Era viernes por la tarde, un momento maravilloso de la semana. Mamá me
llevó a la tienda de chuches después de recogerme de la escuela y me
permitió comprar arroz inflado con sabor a barbacoa, palomitas
azucaradas, un huevo Kinder de chocolate blanco, palitos blandos de
coco… Al final de estas tardes sobraba de todo, porque entre las dos no
podíamos comer tanto.
La fiesta no se acababa aquí, después del festín mamá y yo jugábamos a
interpretar papeles de personajes de cuento; mamá se quejaba riendo de
que siempre me cogía el papel protagonista, aunque ella a veces también
lo quería y las dos acabábamos representando una función con dos
caperucitas.
Mamá conducía por nuestra calle pulverizada por los baches, llegamos a casa y con el motor en marcha me dijo:
—Hija, sube a casa que ahora vengo. Échame una mano y entra las bolsas.
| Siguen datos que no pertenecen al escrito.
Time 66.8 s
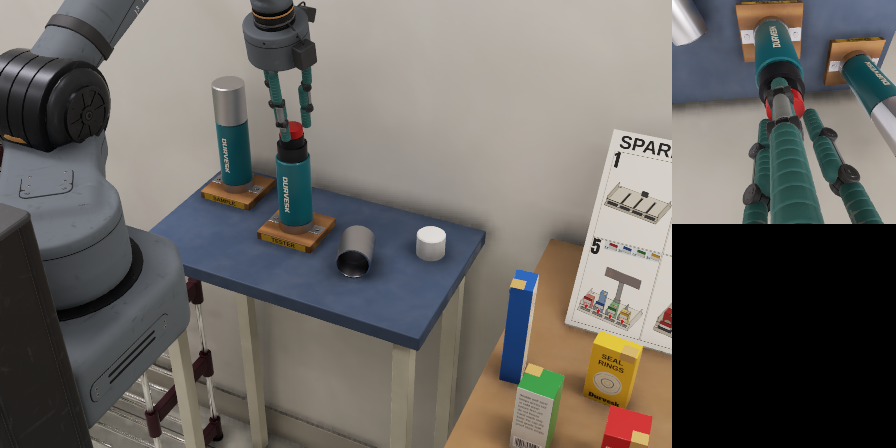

—¿Por qué no vienes conmigo?
—Solo empieza a subir ¿vale? —mamá crispó los dedos sobre el volante
hasta que se le pusieron blancos— No voy a tardar cariño. —suspiró y me
dio un beso en la frente.
No valía la pena discutir con ella, a veces me habría gustado entender
mejor a los adultos, pero ese día no me importó porque nos íbamos a
disfrazar de protagonistas de La casita de chocolate.
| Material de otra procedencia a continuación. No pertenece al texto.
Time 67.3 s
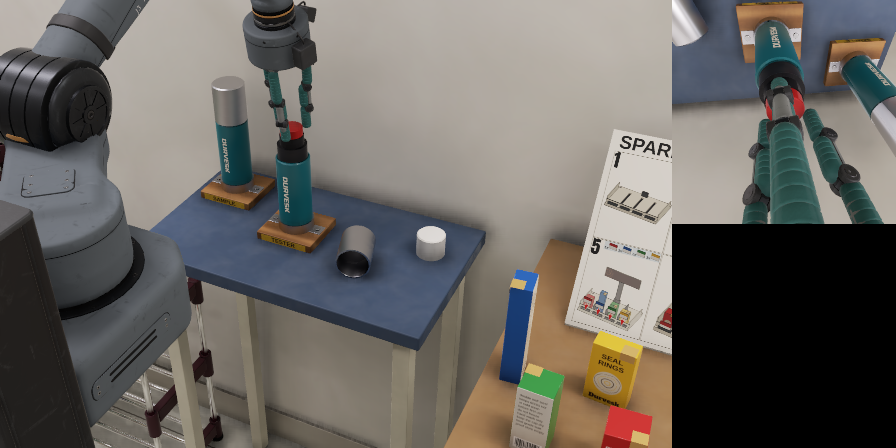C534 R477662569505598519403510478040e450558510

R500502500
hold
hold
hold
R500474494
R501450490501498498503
Abrí la puerta de la casa con la llave que llevaba colgada del cuello.
Subí con rapidez las escaleras del primer piso que llevaban al
dormitorio de mamá. Registré los cajones y saqué colorete de color rojo
coral, papel pinocho marrón, suficiente para caracterizarnos de los
hermanos pobres abandonados por sus progenitores, y esperé sentada en el
borde de la cama de mamá.
Pasó un rato, el suficiente para recordar que no había bajado la basura a
la calle, la única obligación en la que mamá no transigía y sentí una
pereza inmensa. Pensé que podría esconderla en el armario empotrado de
la limpieza, ubicado en la cocina, donde mamá guardaba la escoba y la
fregona.
La bolsa de basura blanca salió del cubo alto con dificultad, tiré del
cordón de plástico del autocierre. Pesaba mucho, tanto como para caer a
plomo en el fondo del armario emitiendo un plof desparramado; cuando me
giré para salir me percaté que la puerta del armario se había cerrado
veladamente; esta se abría solo por fuera. Vivíamos en una casa vieja
construída en unos tiempos en que no se tenía demasiado en cuenta la
seguridad de sus moradores. Mamá me había enseñado a usar una silla de
cocina, como tope para no quedarme encerrada y había insistido mucho,
pero cuando no me veía prescindía de esta y mantenía la puerta abierta
con el pie, claro que nunca había entrado dentro una bolsa de basura tan
pesada como aquella, ni había escondido nada que me hubiera hecho
olvidar las medidas de seguridad.
Permanecí serena, sabía que mamá no tardaría en llegar, me senté a
esperar sentada en el suelo. Dentro del habitáculo empotrado no estaban
ni el cubo ni la fregona, solo la bolsa de basura blanca y yo.
Pronto vería el familiar rostro delgado y pecoso, con el hoyuelo entre
el labio inferior y la barbilla que yo también había heredado,
asomándose sorprendido; tal vez me reprendería más asustada que yo, para
después tomar serias medidas para que no volviera a pasar.
Con esta escena en la mente, me quedé dormida. Al despertar me sentí
confusa; mi primer pensamiento fue que estaba en mi dormitorio. Después
recordé. Afiné el oído para captar el más mínimo sonido, pero no se oía
nada. Lo que si sentí, fue una leve peste, entre dulzona y acuosa, que
provenía de la bolsa de basura. Además la bolsa parecía haber aumentado de tamaño desde la última vez que la había mirado. El labio inferior me tembló, pero tenía
fe en mamá. Me tape la nariz haciendo pinza, respiré por la boca.
Poco después mi estómago protestó de hambre.